Qu’en dit le public ? Le plus souvent, à tous le moins bien souvent, il vient « faire » un musée, fréquemment à l’occasion d’une exposition temporaire qu’il faut voir. Le public pratique une forme de tourisme en consommant les biens et services culturels proposés. Devant les œuvres célèbres ou mises en valeur par les organisateurs et autres sachants, dûment signalées par les journalistes spécialisés, il y a foule qui défile en troupeaux par contingents horaires, s’agglutine, s’encombre, se bouscule et s’efforce de braquer les smartphones, comme si rien d’autre n’importait que de capturer l’œuvre en la pixélisant. La voir pour de vrai, de tous ses yeux, de tous les sens de son corps, on ne peut pas : trop de monde, il fait trop chaud…. Et puis est-ce vraiment utile pour en causer en société ? Enfin, au bout du cheminement obligé, sorte de parcours IKEA à la sauce musée, fatigué mais bien content d’y être parvenu, il ne reste au visiteur qu’à se rendre à la cafétéria ou à la boutique de produits dérivés.

 

Dans une pièce de théâtre ‘Musée haut, musée bas’ créée en 2004 par Jean-Michel Ribes au théâtre du Rond-Point à Paris et portée par le même au cinéma en 2008, on y suit le parcours chaotique et hilarant de visiteurs, dont les personnages joués par Michel Blanc et Victoria Abril, passant d’une salle à l’autre d’un musée imaginaire mais combien réaliste, au rythme de leurs réactions face aux œuvres comme de leurs préoccupations les plus prosaïques.

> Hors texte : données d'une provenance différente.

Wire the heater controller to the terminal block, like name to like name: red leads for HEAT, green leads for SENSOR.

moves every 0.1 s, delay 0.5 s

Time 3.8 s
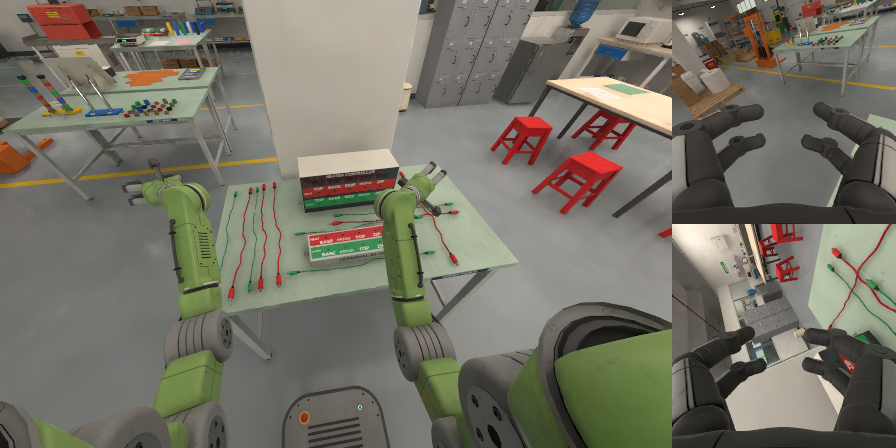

Avec ‘La’ question en point d’orgue : et l’art dans tout ça ?  

 

L’important toutefois est que le musée, qu’il soit public ou d’initiative privée, donne au public accès à l’art…ou à ce qui passe pour tel (avec la caution muséale). On peut le louer ou critiquer lorsqu’il monte une exposition qui fait le buzz comme lorsqu’il montre, avec le souci de ne rien manquer de ce qui fait l’actualité de son domaine, d’étonnantes œuvres d’artistes vivants. Le musée met à la disposition du public tant l’art du passé qu’il ‘conserve’ que l’art contemporain qu’il promeut.

 

Et même, l’extrême pointe du contemporain comme en atteste les acquisitions de NFT (Non-Fungible Tokens ou Jetons non fongibles en français, déjà évoqués dans le billet précédent de cette série) que le Centre Pompidou s’apprête, selon la presse, à faire. Ces œuvres traitant des relations entre la blockchain et la création artistique sont destinées à étoffer sa collection nouveaux médias qu’utilisent des mouvements artistiques tels que crypto art, net art, art génératif, pixel art... Selon la terminologie de l’institution reprise dans le journal Le Monde du 16 février 2023, il s’agirait « d’explorer les usages créatifs les plus audacieux des technologies émergentes, engageant une réflexion singulière sur l’écosystème de la crypto-économie et ses incidences sur les définitions et contours de l’œuvre d’art, de l’auteur, de la collection et du public ». Il faut saluer l’ambition. Le musée est dans son rôle de centre d’art contemporain en mettant de telles œuvres à disposition du public au prix ou au risque de susciter ou d’entretenir une certaine confusion dans les esprits.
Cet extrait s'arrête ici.